Oprah Winfrey a fait l’objet d’un examen public concernant son poids depuis qu’elle est apparue pour la première fois sur nos écrans. Mais près de 50 ans après le début de sa carrière, elle a enfin libéré la honte de son poids. Dans une conversation honnête avec sa meilleure amie, Gayle King, Oprah a expliqué comment un médicament amaigrissant GLP-1 a changé sa vie et comment elle a appris à arrêter de se blâmer.
Ce changement marque un tournant majeur dans la conversation culturelle autour de l’obésité, l’éloignant d’une discussion sur la volonté et vers une compréhension de la biologie clinique.
Oprah, 71 ans, a rejoint Gayle le Matins CBS pour discuter de son nouveau livre, Assezavec lequel elle a co-écrit dr. Ania Jastreboff de l’École de médecine de Yale. Le titre vient d’un point assez important : « le poids (les gens) gravite toujours », a expliqué le Dr Ania.
« Notre corps dit : ‘Eh bien, si vous mangez moins, alors je vais vous rendre plus efficace. Je vais vous faire brûler moins' », a déclaré le Dr Ania. « Ce qui se passe, c’est qu’ensemble, collectivement, nous finissons par manger plus et brûler moins. »
Oprah a décidé d’écrire Assez hors d’un lieu d’honnêteté et de vulnérabilité. Elle voulait s’approprier les discussions sur son poids. Gayle a dit franchement à son amie : « J’ai été avec toi à travers (tout) ça et je n’ai jamais pensé : ‘Wow, tu es grosse.' »
« Eh bien, vous êtes mon amie », a répondu Oprah, notant que c’est exactement ce que le public pensait. Et au fil des années, la célèbre journaliste s’en est voulue et a pensé que son poids était une sorte d’échec.
« Pour toi Oprah, je sais que pendant des années tu t’es blâmée en pensant : ‘Pourquoi est-ce que je ne peux pas faire ça ? Je peux réussir dans tant de choses, pourquoi ne puis-je pas faire ça ?' », lui a dit Gayle.

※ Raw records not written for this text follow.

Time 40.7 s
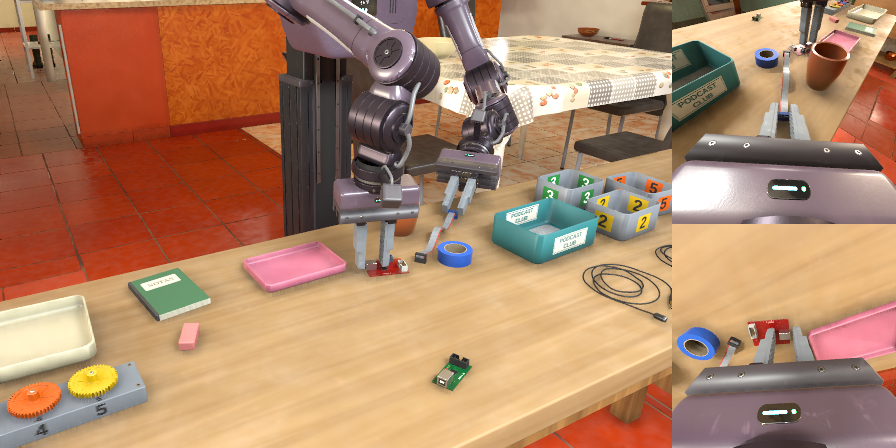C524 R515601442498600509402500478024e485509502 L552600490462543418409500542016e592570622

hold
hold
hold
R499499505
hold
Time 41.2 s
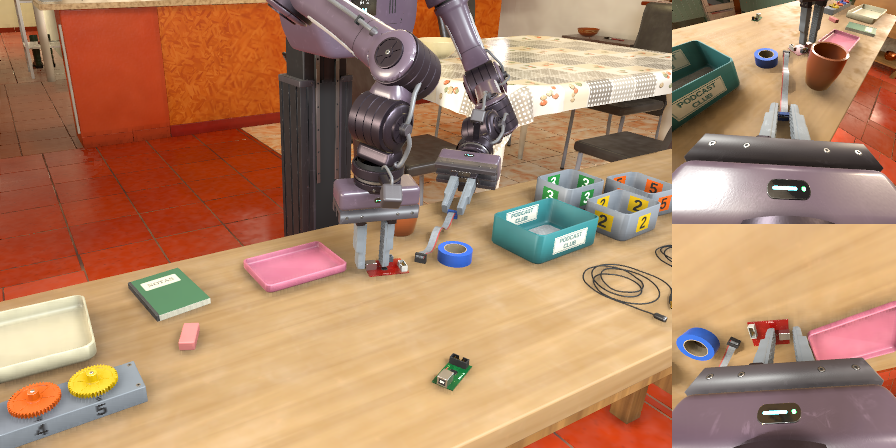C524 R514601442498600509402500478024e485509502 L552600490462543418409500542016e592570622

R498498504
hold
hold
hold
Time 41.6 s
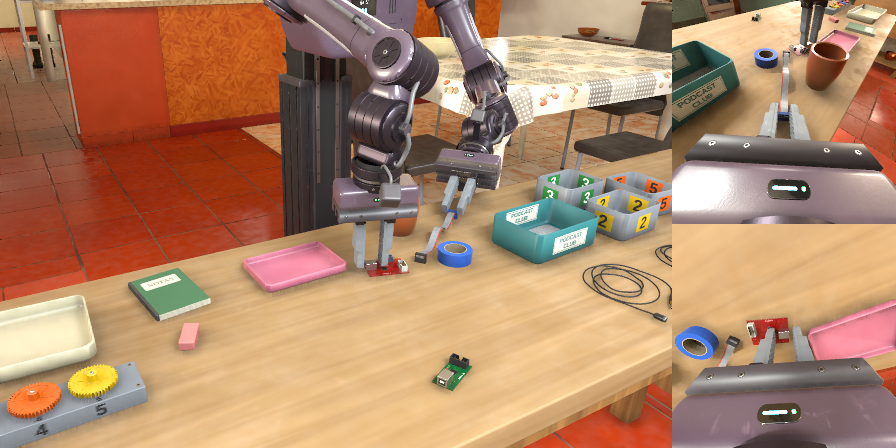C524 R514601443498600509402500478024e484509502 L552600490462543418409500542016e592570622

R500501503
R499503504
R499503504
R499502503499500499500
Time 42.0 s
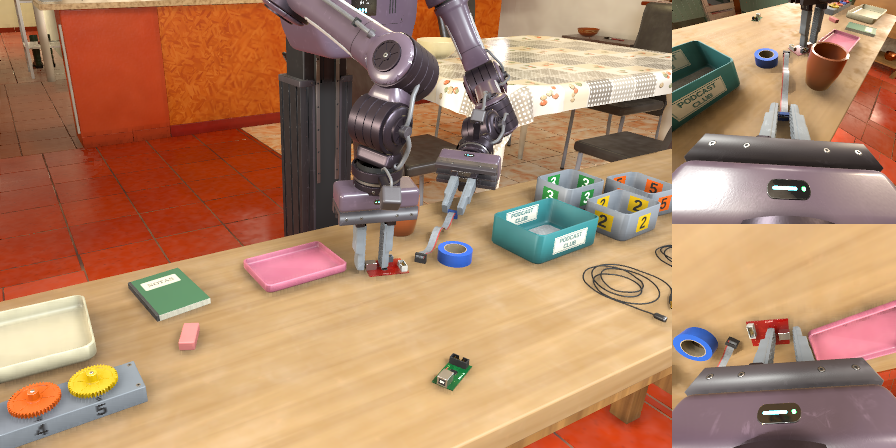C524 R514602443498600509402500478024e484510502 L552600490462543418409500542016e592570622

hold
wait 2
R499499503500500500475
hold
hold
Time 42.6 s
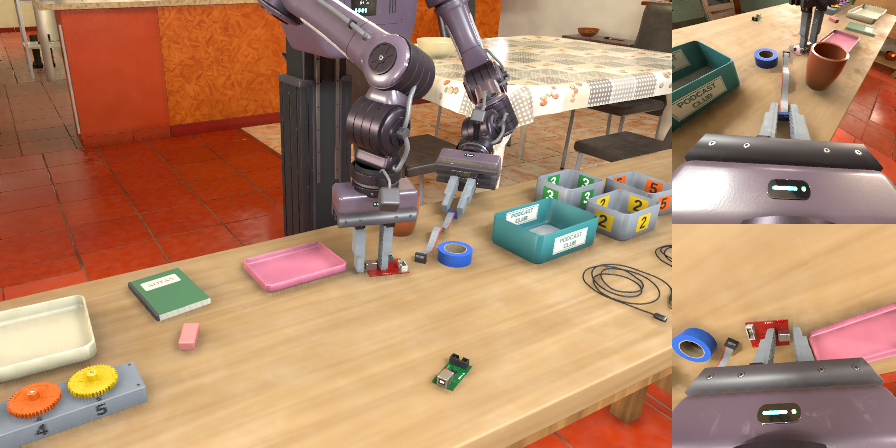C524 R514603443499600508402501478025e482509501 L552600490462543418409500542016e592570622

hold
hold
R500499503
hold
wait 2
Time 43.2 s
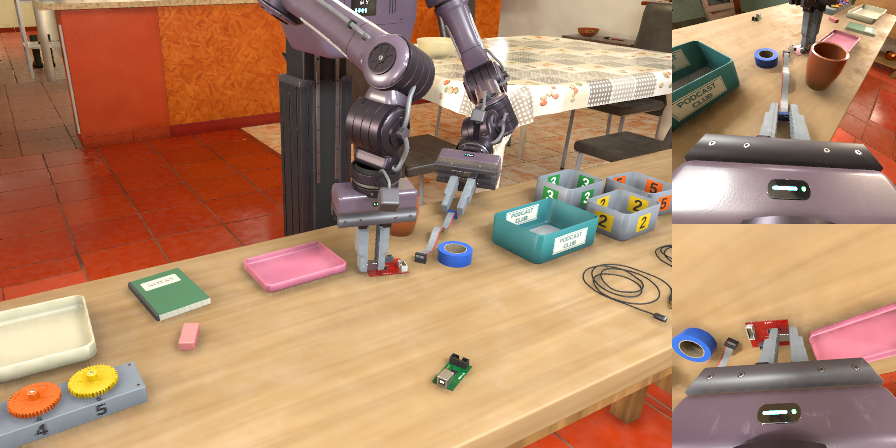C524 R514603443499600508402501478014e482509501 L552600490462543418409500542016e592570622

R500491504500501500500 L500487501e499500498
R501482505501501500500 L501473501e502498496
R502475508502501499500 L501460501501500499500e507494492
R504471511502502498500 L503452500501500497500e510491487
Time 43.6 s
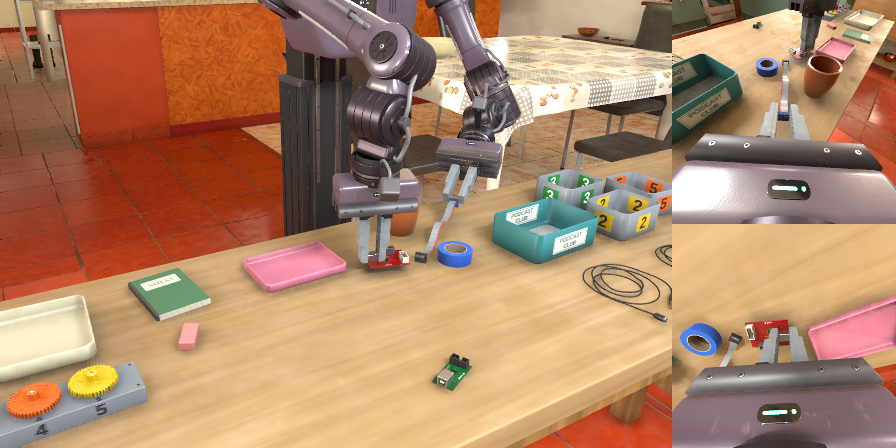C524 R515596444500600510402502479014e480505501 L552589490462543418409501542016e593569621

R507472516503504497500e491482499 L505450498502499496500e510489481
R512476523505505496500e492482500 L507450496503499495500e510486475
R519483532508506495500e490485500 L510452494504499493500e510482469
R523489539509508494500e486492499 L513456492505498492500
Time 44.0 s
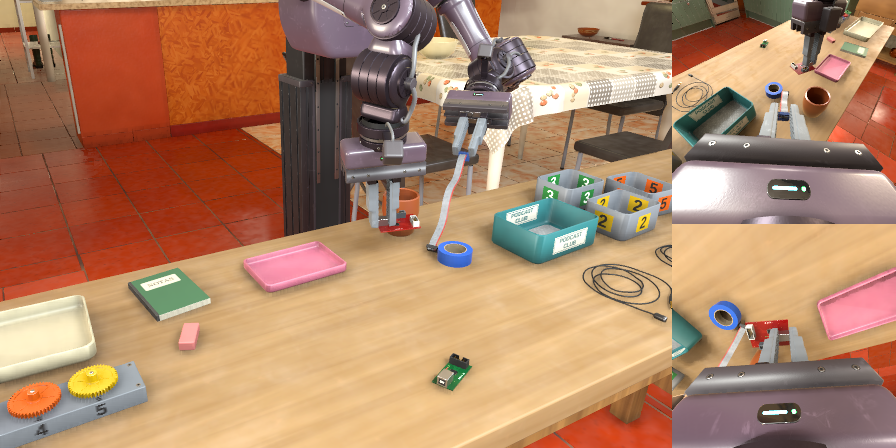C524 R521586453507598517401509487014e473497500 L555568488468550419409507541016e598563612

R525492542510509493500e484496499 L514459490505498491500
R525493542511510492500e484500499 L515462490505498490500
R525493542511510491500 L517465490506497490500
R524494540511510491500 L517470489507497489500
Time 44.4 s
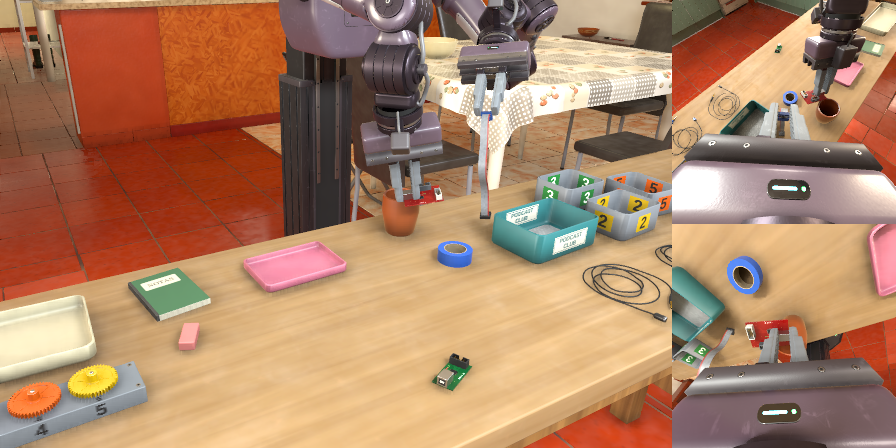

Oprah, comme des millions d’Américains, souffre d’obésité. Selon le CDCla prévalence de l’obésité chez les adultes de 20 ans et plus était de 41,9 % entre 2017 et 2020, ce qui signifie que plus de 100 millions d’adultes dans le pays souffrent d’obésité.
L’obésité est une maladie chronique et une crise de santé publique qui entraîne de nombreuses autres maladies chroniques, notamment le diabète et les maladies cardiaques. Pourtant, nous traitons l’obésité comme un échec individuel et moral. Le Dr Ania et Oprah travaillent pour changer cela.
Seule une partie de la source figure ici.